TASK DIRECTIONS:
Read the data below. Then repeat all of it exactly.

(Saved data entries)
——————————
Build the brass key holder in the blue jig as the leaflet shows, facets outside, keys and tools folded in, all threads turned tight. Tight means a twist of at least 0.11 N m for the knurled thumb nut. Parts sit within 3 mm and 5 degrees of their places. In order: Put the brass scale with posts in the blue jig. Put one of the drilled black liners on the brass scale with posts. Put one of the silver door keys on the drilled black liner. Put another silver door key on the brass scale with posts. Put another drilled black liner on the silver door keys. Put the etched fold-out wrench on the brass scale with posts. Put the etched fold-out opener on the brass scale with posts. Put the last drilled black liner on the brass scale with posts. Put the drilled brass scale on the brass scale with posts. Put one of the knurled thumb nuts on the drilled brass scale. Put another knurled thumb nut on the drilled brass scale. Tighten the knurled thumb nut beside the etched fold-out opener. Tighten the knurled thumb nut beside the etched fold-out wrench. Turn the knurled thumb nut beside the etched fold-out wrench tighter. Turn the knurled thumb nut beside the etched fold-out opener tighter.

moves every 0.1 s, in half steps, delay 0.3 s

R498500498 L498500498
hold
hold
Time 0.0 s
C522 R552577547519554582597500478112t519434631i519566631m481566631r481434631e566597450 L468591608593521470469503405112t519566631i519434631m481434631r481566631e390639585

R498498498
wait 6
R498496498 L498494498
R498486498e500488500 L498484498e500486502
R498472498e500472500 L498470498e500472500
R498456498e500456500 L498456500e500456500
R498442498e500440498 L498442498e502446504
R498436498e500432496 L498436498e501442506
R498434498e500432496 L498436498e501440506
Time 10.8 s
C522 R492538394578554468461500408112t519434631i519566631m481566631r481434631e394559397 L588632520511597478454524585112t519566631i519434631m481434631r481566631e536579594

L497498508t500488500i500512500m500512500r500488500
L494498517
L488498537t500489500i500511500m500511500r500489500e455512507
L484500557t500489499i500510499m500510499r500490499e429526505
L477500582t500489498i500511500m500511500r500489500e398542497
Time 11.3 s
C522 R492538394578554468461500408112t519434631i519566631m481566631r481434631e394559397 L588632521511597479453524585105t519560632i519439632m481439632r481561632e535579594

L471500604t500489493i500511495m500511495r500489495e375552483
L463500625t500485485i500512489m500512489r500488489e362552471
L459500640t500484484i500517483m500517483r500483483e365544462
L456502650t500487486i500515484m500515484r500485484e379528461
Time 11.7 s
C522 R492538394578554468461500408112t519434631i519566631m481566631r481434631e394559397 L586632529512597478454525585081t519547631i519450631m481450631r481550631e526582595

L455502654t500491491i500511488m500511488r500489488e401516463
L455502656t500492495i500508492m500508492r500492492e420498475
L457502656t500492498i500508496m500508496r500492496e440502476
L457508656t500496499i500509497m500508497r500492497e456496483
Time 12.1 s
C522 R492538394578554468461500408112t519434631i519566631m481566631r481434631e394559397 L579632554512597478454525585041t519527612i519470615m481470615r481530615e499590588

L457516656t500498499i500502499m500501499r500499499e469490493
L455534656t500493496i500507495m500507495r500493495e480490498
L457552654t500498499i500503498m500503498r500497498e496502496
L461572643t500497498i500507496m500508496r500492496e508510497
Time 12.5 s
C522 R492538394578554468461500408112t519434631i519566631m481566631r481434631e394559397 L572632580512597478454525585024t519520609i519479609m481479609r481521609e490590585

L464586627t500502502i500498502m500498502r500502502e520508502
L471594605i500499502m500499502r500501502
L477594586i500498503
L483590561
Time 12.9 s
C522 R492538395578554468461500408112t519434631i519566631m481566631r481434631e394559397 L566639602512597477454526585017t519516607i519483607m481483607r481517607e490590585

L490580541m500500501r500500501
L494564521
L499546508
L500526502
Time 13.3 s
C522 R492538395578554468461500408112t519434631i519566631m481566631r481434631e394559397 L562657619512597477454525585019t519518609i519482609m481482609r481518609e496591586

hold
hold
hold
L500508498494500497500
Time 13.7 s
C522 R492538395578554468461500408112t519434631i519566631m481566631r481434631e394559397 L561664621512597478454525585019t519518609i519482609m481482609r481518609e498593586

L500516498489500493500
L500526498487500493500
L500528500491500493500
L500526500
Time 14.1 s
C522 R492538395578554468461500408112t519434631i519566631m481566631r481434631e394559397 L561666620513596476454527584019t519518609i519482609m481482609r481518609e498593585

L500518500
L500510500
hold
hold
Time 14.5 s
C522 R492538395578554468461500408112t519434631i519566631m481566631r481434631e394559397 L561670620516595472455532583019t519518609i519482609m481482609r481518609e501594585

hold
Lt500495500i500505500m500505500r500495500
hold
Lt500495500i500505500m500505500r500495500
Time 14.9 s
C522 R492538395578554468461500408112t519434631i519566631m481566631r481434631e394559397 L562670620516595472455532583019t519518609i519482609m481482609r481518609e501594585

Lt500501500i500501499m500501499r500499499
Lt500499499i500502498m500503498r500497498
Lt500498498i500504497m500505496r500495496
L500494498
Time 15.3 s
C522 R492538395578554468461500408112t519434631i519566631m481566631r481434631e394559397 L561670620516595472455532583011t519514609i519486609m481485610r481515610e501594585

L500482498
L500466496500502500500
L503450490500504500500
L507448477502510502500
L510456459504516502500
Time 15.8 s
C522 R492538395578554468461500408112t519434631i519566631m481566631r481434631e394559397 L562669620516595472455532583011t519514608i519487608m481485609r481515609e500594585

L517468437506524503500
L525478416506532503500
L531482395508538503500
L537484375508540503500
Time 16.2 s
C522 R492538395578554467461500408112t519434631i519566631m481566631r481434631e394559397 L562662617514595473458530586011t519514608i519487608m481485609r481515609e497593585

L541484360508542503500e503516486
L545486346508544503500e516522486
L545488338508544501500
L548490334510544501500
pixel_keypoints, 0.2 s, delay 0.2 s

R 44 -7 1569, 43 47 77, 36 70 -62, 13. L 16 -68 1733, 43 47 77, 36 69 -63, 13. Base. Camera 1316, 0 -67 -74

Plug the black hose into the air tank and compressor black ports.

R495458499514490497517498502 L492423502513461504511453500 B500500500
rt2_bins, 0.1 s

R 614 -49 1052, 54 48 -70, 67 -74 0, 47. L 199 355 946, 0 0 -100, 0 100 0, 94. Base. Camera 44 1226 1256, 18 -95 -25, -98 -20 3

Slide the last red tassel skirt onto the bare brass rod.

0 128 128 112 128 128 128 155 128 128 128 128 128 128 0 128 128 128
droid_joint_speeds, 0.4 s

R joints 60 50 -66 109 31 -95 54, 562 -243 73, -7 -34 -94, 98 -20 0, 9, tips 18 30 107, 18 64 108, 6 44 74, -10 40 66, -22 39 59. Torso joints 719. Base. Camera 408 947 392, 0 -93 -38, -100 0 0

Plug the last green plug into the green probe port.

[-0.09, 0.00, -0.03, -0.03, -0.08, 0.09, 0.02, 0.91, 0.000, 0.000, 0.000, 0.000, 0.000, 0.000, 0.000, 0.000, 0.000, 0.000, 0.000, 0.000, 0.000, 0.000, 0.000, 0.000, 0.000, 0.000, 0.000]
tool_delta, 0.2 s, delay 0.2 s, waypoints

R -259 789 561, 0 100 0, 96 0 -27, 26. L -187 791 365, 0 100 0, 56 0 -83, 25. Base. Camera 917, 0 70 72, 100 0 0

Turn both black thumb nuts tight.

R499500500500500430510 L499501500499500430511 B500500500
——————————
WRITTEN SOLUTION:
Build the brass key holder in the blue jig as the leaflet shows, facets outside, keys and tools folded in, all threads turned tight. Tight means a twist of at least 0.11 N m for the knurled thumb nut. Parts sit within 3 mm and 5 degrees of their places. In order: Put the brass scale with posts in the blue jig. Put one of the drilled black liners on the brass scale with posts. Put one of the silver door keys on the drilled black liner. Put another silver door key on the brass scale with posts. Put another drilled black liner on the silver door keys. Put the etched fold-out wrench on the brass scale with posts. Put the etched fold-out opener on the brass scale with posts. Put the last drilled black liner on the brass scale with posts. Put the drilled brass scale on the brass scale with posts. Put one of the knurled thumb nuts on the drilled brass scale. Put another knurled thumb nut on the drilled brass scale. Tighten the knurled thumb nut beside the etched fold-out opener. Tighten the knurled thumb nut beside the etched fold-out wrench. Turn the knurled thumb nut beside the etched fold-out wrench tighter. Turn the knurled thumb nut beside the etched fold-out opener tighter.

moves every 0.1 s, in half steps, delay 0.3 s

R498500498 L498500498
hold
hold
Time 0.0 s
C522 R552577547519554582597500478112t519434631i519566631m481566631r481434631e566597450 L468591608593521470469503405112t519566631i519434631m481434631r481566631e390639585

R498498498
wait 6
R498496498 L498494498
R498486498e500488500 L498484498e500486502
R498472498e500472500 L498470498e500472500
R498456498e500456500 L498456500e500456500
R498442498e500440498 L498442498e502446504
R498436498e500432496 L498436498e501442506
R498434498e500432496 L498436498e501440506
Time 10.8 s
C522 R492538394578554468461500408112t519434631i519566631m481566631r481434631e394559397 L588632520511597478454524585112t519566631i519434631m481434631r481566631e536579594

L497498508t500488500i500512500m500512500r500488500
L494498517
L488498537t500489500i500511500m500511500r500489500e455512507
L484500557t500489499i500510499m500510499r500490499e429526505
L477500582t500489498i500511500m500511500r500489500e398542497
Time 11.3 s
C522 R492538394578554468461500408112t519434631i519566631m481566631r481434631e394559397 L588632521511597479453524585105t519560632i519439632m481439632r481561632e535579594

L471500604t500489493i500511495m500511495r500489495e375552483
L463500625t500485485i500512489m500512489r500488489e362552471
L459500640t500484484i500517483m500517483r500483483e365544462
L456502650t500487486i500515484m500515484r500485484e379528461
Time 11.7 s
C522 R492538394578554468461500408112t519434631i519566631m481566631r481434631e394559397 L586632529512597478454525585081t519547631i519450631m481450631r481550631e526582595

L455502654t500491491i500511488m500511488r500489488e401516463
L455502656t500492495i500508492m500508492r500492492e420498475
L457502656t500492498i500508496m500508496r500492496e440502476
L457508656t500496499i500509497m500508497r500492497e456496483
Time 12.1 s
C522 R492538394578554468461500408112t519434631i519566631m481566631r481434631e394559397 L579632554512597478454525585041t519527612i519470615m481470615r481530615e499590588

L457516656t500498499i500502499m500501499r500499499e469490493
L455534656t500493496i500507495m500507495r500493495e480490498
L457552654t500498499i500503498m500503498r500497498e496502496
L461572643t500497498i500507496m500508496r500492496e508510497
Time 12.5 s
C522 R492538394578554468461500408112t519434631i519566631m481566631r481434631e394559397 L572632580512597478454525585024t519520609i519479609m481479609r481521609e490590585

L464586627t500502502i500498502m500498502r500502502e520508502
L471594605i500499502m500499502r500501502
L477594586i500498503
L483590561
Time 12.9 s
C522 R492538395578554468461500408112t519434631i519566631m481566631r481434631e394559397 L566639602512597477454526585017t519516607i519483607m481483607r481517607e490590585

L490580541m500500501r500500501
L494564521
L499546508
L500526502
Time 13.3 s
C522 R492538395578554468461500408112t519434631i519566631m481566631r481434631e394559397 L562657619512597477454525585019t519518609i519482609m481482609r481518609e496591586

hold
hold
hold
L500508498494500497500
Time 13.7 s
C522 R492538395578554468461500408112t519434631i519566631m481566631r481434631e394559397 L561664621512597478454525585019t519518609i519482609m481482609r481518609e498593586

L500516498489500493500
L500526498487500493500
L500528500491500493500
L500526500
Time 14.1 s
C522 R492538395578554468461500408112t519434631i519566631m481566631r481434631e394559397 L561666620513596476454527584019t519518609i519482609m481482609r481518609e498593585

L500518500
L500510500
hold
hold
Time 14.5 s
C522 R492538395578554468461500408112t519434631i519566631m481566631r481434631e394559397 L561670620516595472455532583019t519518609i519482609m481482609r481518609e501594585

hold
Lt500495500i500505500m500505500r500495500
hold
Lt500495500i500505500m500505500r500495500
Time 14.9 s
C522 R492538395578554468461500408112t519434631i519566631m481566631r481434631e394559397 L562670620516595472455532583019t519518609i519482609m481482609r481518609e501594585

Lt500501500i500501499m500501499r500499499
Lt500499499i500502498m500503498r500497498
Lt500498498i500504497m500505496r500495496
L500494498
Time 15.3 s
C522 R492538395578554468461500408112t519434631i519566631m481566631r481434631e394559397 L561670620516595472455532583011t519514609i519486609m481485610r481515610e501594585

L500482498
L500466496500502500500
L503450490500504500500
L507448477502510502500
L510456459504516502500
Time 15.8 s
C522 R492538395578554468461500408112t519434631i519566631m481566631r481434631e394559397 L562669620516595472455532583011t519514608i519487608m481485609r481515609e500594585

L517468437506524503500
L525478416506532503500
L531482395508538503500
L537484375508540503500
Time 16.2 s
C522 R492538395578554467461500408112t519434631i519566631m481566631r481434631e394559397 L562662617514595473458530586011t519514608i519487608m481485609r481515609e497593585

L541484360508542503500e503516486
L545486346508544503500e516522486
L545488338508544501500
L548490334510544501500
pixel_keypoints, 0.2 s, delay 0.2 s

R 44 -7 1569, 43 47 77, 36 70 -62, 13. L 16 -68 1733, 43 47 77, 36 69 -63, 13. Base. Camera 1316, 0 -67 -74

Plug the black hose into the air tank and compressor black ports.

R495458499514490497517498502 L492423502513461504511453500 B500500500
rt2_bins, 0.1 s

R 614 -49 1052, 54 48 -70, 67 -74 0, 47. L 199 355 946, 0 0 -100, 0 100 0, 94. Base. Camera 44 1226 1256, 18 -95 -25, -98 -20 3

Slide the last red tassel skirt onto the bare brass rod.

0 128 128 112 128 128 128 155 128 128 128 128 128 128 0 128 128 128
droid_joint_speeds, 0.4 s

R joints 60 50 -66 109 31 -95 54, 562 -243 73, -7 -34 -94, 98 -20 0, 9, tips 18 30 107, 18 64 108, 6 44 74, -10 40 66, -22 39 59. Torso joints 719. Base. Camera 408 947 392, 0 -93 -38, -100 0 0

Plug the last green plug into the green probe port.

[-0.09, 0.00, -0.03, -0.03, -0.08, 0.09, 0.02, 0.91, 0.000, 0.000, 0.000, 0.000, 0.000, 0.000, 0.000, 0.000, 0.000, 0.000, 0.000, 0.000, 0.000, 0.000, 0.000, 0.000, 0.000, 0.000, 0.000]
tool_delta, 0.2 s, delay 0.2 s, waypoints

R -259 789 561, 0 100 0, 96 0 -27, 26. L -187 791 365, 0 100 0, 56 0 -83, 25. Base. Camera 917, 0 70 72, 100 0 0

Turn both black thumb nuts tight.

R499500500500500430510 L499501500499500430511 B500500500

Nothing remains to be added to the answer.